The irony is that Albania’s government embraces the language of innovation while society still hesitates to embrace intellectual independence. The result is a kind of collective immaturity: a nation that praises enlightenment but avoids the discomfort of questioning authority.

Much like the monarchies that the French revolted against in 1789, today’s Albania is led by a political class that benefits from the people’s hesitation to challenge it. We call this “respect for authority” or “our culture,” but Kant would have called it voluntary immaturity.

The Albanian ideal of the strong male leader persists, as does the belief that a woman’s primary duty lies in childcare and obedience. These notions are defended as “tradition,” yet they betray the very essence of what Albanians have historically fought for — independence, integrity, and dignity.

It is a tragic irony: a people who preserved their alphabet and language through centuries of occupation now risk losing their intellectual independence to apathy and political manipulation.

The Enlightenment We Still Need

Kant acknowledged that not everyone would achieve enlightenment — that only the “extraordinary individual” could see beyond the limits imposed by custom and fear. But he also believed that progress was possible if society valued education, dialogue, and courage.

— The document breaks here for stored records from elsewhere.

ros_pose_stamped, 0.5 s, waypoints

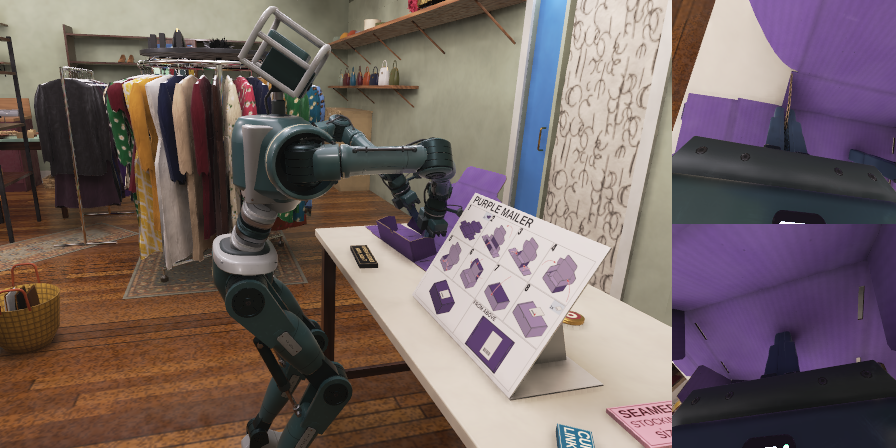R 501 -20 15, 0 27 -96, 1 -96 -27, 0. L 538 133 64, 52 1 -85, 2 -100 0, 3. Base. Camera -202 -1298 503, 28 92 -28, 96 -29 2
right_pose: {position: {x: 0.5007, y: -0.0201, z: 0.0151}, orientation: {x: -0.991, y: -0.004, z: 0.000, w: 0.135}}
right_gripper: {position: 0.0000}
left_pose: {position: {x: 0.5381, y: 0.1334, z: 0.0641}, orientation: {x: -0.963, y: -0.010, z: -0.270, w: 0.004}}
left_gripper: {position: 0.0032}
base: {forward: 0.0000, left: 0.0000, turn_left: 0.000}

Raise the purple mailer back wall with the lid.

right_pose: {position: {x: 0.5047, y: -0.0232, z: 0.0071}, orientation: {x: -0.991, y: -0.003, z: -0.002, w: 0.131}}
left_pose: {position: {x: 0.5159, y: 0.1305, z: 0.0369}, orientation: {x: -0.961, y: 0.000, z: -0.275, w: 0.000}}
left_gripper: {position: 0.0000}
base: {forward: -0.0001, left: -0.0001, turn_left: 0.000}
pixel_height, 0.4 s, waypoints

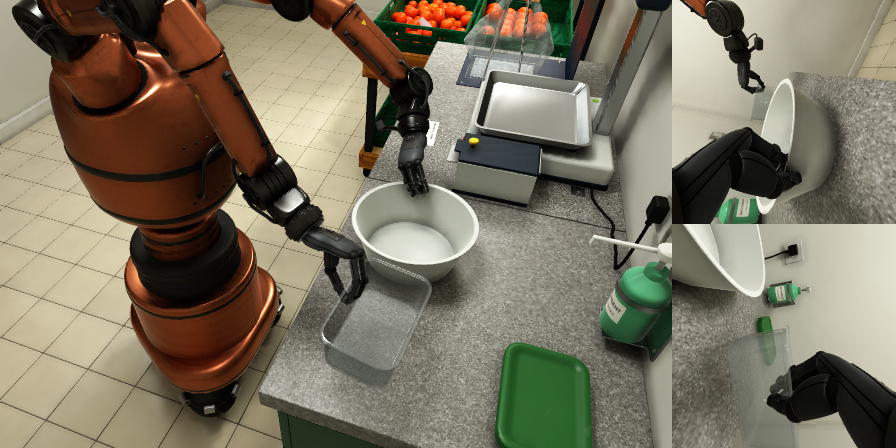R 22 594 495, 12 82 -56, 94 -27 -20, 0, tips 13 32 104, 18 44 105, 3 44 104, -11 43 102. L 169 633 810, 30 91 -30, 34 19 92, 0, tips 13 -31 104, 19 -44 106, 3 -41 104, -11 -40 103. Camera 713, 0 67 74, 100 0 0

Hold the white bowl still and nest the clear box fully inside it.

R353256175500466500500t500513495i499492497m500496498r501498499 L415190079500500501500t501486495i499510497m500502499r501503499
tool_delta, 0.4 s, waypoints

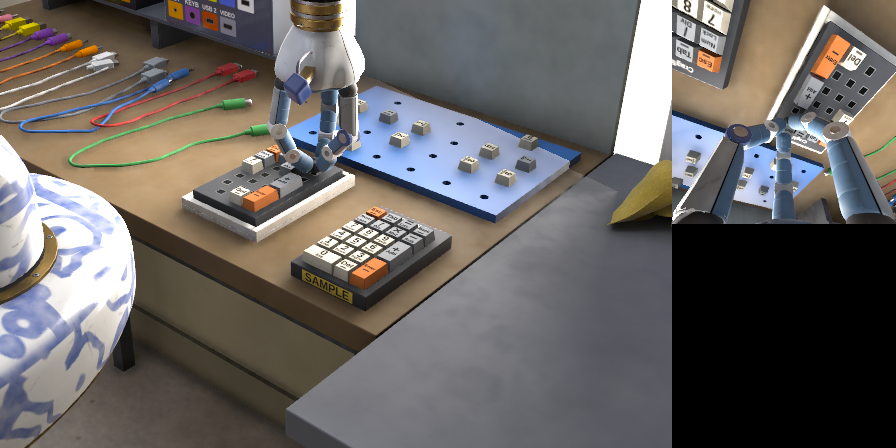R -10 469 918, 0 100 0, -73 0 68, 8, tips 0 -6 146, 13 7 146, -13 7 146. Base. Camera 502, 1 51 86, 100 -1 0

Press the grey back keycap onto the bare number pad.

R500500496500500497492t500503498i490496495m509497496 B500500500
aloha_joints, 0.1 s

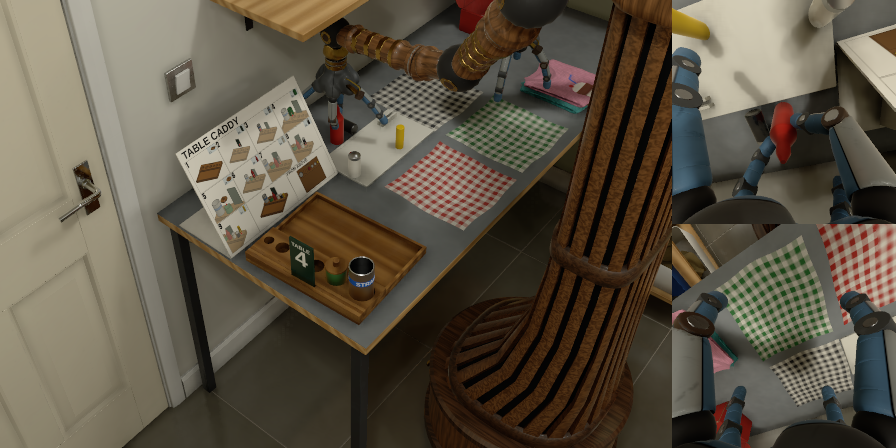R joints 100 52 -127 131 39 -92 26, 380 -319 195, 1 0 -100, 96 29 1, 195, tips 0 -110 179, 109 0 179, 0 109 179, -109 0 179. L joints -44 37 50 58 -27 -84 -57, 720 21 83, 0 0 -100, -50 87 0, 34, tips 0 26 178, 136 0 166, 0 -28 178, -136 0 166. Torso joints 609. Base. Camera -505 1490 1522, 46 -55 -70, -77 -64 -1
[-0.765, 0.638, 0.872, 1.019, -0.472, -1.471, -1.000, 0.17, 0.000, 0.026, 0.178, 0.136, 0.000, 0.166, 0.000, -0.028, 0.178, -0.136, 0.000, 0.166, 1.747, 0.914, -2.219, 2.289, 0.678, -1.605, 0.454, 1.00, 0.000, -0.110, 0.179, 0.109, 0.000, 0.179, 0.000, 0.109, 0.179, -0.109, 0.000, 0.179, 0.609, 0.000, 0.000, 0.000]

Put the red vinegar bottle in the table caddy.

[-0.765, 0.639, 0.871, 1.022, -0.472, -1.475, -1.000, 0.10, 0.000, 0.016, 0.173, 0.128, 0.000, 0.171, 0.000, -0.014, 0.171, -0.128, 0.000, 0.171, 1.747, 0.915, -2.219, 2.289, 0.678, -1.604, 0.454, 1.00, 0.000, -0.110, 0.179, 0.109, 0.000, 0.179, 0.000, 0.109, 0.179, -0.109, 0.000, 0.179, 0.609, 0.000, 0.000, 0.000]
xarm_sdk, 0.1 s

Albania, like much of the modern world, stands at a crossroads between imitation and authenticity. Its people are brilliant, creative, and capable — yet too often silenced by the weight of unexamined tradition and performative modernity.

Enlightenment is not a historical event but a continuous process — one that demands self-questioning, courage, and intellectual honesty. It is not achieved through political slogans or symbolic reforms, but through a collective decision to think freely.

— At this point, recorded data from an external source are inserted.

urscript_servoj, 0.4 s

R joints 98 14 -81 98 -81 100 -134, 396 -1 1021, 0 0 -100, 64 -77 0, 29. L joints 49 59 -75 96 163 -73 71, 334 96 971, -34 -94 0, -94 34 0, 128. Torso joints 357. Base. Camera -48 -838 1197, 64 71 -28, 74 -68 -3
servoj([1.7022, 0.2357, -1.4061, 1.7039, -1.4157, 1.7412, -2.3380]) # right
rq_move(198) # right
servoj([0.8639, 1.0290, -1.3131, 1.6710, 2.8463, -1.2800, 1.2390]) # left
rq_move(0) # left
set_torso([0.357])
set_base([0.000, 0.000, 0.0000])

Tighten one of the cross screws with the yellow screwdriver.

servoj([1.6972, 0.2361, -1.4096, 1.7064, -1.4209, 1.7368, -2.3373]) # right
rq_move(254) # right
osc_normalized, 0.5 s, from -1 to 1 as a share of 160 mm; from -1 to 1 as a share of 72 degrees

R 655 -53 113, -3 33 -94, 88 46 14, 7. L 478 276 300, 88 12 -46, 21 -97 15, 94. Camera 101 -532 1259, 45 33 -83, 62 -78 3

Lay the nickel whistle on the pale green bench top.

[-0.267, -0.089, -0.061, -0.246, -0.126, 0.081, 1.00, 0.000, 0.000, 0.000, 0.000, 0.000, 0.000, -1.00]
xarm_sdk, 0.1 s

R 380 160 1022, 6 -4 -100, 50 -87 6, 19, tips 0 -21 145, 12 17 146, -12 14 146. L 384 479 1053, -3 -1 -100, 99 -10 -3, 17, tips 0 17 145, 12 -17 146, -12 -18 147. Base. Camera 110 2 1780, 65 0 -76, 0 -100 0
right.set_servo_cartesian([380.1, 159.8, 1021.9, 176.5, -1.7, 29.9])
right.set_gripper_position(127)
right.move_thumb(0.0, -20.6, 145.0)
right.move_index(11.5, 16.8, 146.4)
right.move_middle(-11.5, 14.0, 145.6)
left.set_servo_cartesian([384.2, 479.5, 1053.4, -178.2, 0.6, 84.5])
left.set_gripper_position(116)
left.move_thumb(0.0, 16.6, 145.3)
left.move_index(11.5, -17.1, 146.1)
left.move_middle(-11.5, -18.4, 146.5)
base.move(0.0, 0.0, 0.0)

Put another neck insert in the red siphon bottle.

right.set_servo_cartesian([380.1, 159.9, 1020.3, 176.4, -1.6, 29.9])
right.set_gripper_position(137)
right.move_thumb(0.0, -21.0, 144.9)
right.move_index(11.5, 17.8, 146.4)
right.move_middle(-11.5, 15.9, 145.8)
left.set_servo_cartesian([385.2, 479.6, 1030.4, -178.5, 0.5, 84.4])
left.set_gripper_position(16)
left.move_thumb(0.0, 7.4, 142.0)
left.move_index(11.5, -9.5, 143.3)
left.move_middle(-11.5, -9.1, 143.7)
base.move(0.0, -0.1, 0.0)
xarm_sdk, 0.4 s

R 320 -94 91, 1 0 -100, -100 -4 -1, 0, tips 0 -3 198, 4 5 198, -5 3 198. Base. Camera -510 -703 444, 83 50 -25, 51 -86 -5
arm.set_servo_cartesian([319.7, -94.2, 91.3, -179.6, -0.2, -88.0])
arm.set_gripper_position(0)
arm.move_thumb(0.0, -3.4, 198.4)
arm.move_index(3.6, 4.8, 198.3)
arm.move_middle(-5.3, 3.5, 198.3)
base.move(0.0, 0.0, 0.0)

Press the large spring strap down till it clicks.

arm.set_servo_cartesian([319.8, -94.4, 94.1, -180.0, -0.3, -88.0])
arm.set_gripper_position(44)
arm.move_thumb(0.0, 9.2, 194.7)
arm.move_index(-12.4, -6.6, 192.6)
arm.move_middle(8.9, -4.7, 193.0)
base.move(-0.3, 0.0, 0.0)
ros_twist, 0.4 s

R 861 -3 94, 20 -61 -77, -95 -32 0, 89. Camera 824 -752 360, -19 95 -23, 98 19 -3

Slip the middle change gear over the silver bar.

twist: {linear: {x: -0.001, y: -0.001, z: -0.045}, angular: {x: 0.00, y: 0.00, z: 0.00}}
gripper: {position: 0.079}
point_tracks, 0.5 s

So perhaps the question is not whether an AI could replace Edi Rama or govern more efficiently, but whether Albanians themselves can awaken the natural intelligence that already exists within them.

True progress will not come from algorithms or imported modernity, but from the courage to confront the contradictions that define us — to separate what is cultural from what is comfortable, what is traditional from what is merely habitual.

The Enlightenment was never about destroying tradition; it was about questioning what no longer served humanity. Albania’s challenge today is to do the same — to dare to think independently, to reclaim integrity as its true tradition, and to believe once again that knowledge is not a threat to culture but its highest form.

Sapere Aude — dare to know — remains as relevant in Albania today as it was in Königsberg in 1784.